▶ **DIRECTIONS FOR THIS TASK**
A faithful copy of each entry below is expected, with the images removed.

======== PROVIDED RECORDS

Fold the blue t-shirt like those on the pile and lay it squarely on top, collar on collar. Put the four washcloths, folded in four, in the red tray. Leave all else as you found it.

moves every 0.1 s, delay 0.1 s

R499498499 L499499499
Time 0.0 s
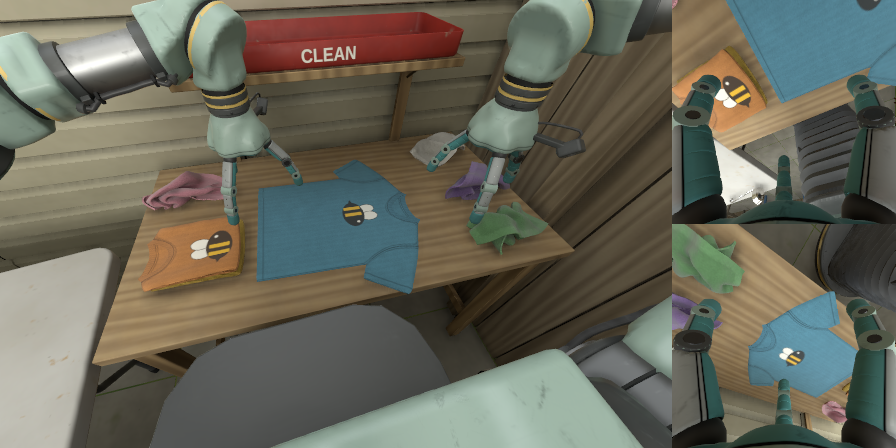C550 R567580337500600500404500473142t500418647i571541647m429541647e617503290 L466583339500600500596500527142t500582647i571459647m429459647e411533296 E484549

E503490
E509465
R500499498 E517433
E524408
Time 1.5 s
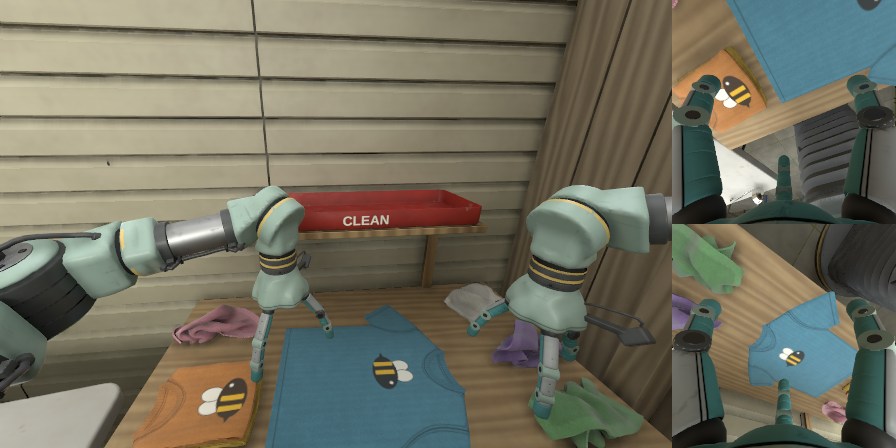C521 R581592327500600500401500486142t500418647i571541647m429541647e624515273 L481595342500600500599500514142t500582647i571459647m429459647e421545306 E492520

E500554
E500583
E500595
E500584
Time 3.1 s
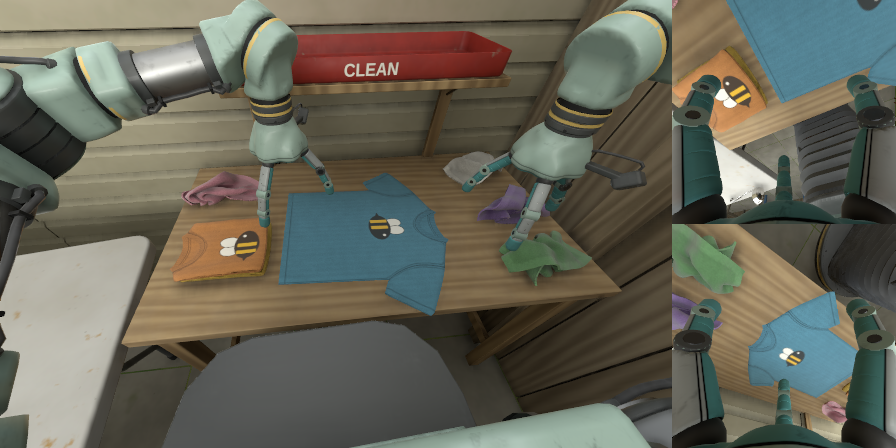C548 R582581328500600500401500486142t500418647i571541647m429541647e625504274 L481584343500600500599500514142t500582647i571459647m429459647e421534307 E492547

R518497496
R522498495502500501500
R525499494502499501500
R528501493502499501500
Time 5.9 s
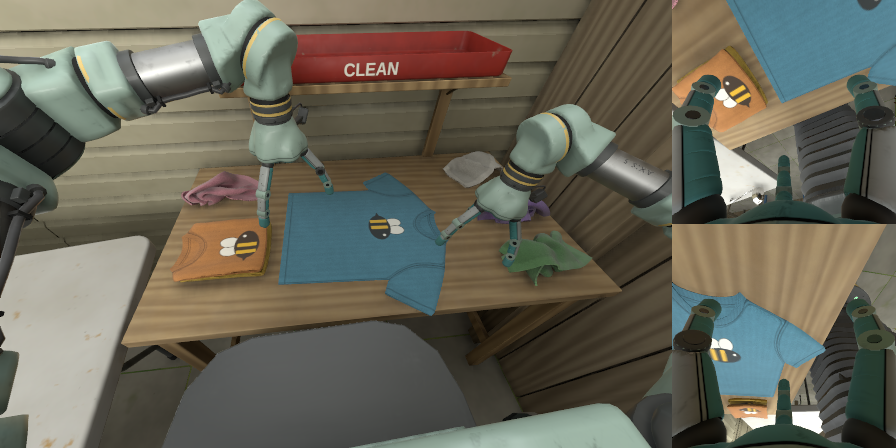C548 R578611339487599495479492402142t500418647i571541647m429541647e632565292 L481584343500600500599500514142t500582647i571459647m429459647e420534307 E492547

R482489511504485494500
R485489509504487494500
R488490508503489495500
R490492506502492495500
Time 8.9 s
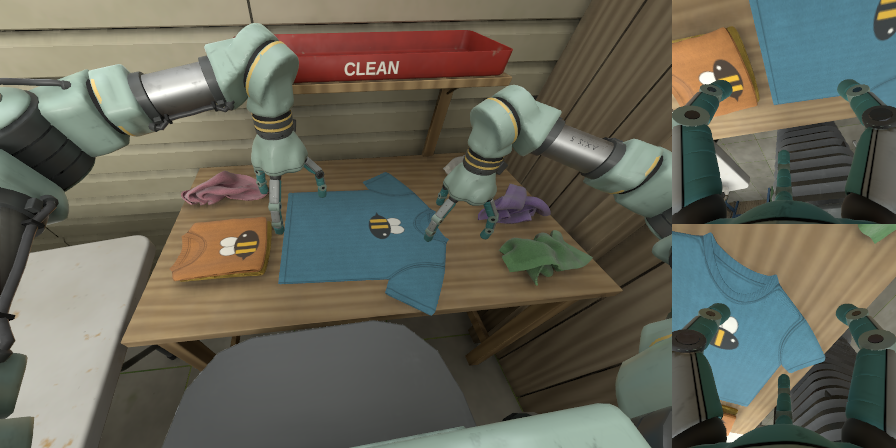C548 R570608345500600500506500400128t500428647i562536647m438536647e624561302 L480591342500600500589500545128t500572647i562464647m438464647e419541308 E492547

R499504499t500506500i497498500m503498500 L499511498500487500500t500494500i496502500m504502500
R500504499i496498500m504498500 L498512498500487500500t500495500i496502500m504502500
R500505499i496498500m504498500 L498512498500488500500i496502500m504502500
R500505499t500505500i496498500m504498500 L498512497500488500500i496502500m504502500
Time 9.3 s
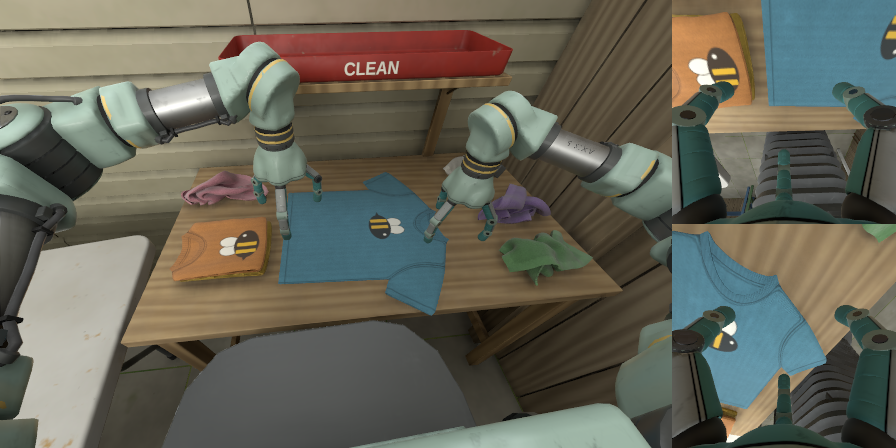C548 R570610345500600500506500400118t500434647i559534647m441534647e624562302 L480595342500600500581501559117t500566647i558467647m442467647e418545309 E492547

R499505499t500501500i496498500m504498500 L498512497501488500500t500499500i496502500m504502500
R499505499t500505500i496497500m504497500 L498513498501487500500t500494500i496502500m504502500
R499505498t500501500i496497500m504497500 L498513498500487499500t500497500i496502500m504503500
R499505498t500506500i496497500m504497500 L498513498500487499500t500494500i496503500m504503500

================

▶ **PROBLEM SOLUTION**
Fold the blue t-shirt like those on the pile and lay it squarely on top, collar on collar. Put the four washcloths, folded in four, in the red tray. Leave all else as you found it.

moves every 0.1 s, delay 0.1 s

R499498499 L499499499
Time 0.0 s
C550 R567580337500600500404500473142t500418647i571541647m429541647e617503290 L466583339500600500596500527142t500582647i571459647m429459647e411533296 E484549

E503490
E509465
R500499498 E517433
E524408
Time 1.5 s
C521 R581592327500600500401500486142t500418647i571541647m429541647e624515273 L481595342500600500599500514142t500582647i571459647m429459647e421545306 E492520

E500554
E500583
E500595
E500584
Time 3.1 s
C548 R582581328500600500401500486142t500418647i571541647m429541647e625504274 L481584343500600500599500514142t500582647i571459647m429459647e421534307 E492547

R518497496
R522498495502500501500
R525499494502499501500
R528501493502499501500
Time 5.9 s
C548 R578611339487599495479492402142t500418647i571541647m429541647e632565292 L481584343500600500599500514142t500582647i571459647m429459647e420534307 E492547

R482489511504485494500
R485489509504487494500
R488490508503489495500
R490492506502492495500
Time 8.9 s
C548 R570608345500600500506500400128t500428647i562536647m438536647e624561302 L480591342500600500589500545128t500572647i562464647m438464647e419541308 E492547

R499504499t500506500i497498500m503498500 L499511498500487500500t500494500i496502500m504502500
R500504499i496498500m504498500 L498512498500487500500t500495500i496502500m504502500
R500505499i496498500m504498500 L498512498500488500500i496502500m504502500
R500505499t500505500i496498500m504498500 L498512497500488500500i496502500m504502500
Time 9.3 s
C548 R570610345500600500506500400118t500434647i559534647m441534647e624562302 L480595342500600500581501559117t500566647i558467647m442467647e418545309 E492547

R499505499t500501500i496498500m504498500 L498512497501488500500t500499500i496502500m504502500
R499505499t500505500i496497500m504497500 L498513498501487500500t500494500i496502500m504502500
R499505498t500501500i496497500m504497500 L498513498500487499500t500497500i496502500m504503500
R499505498t500506500i496497500m504497500 L498513498500487499500t500494500i496503500m504503500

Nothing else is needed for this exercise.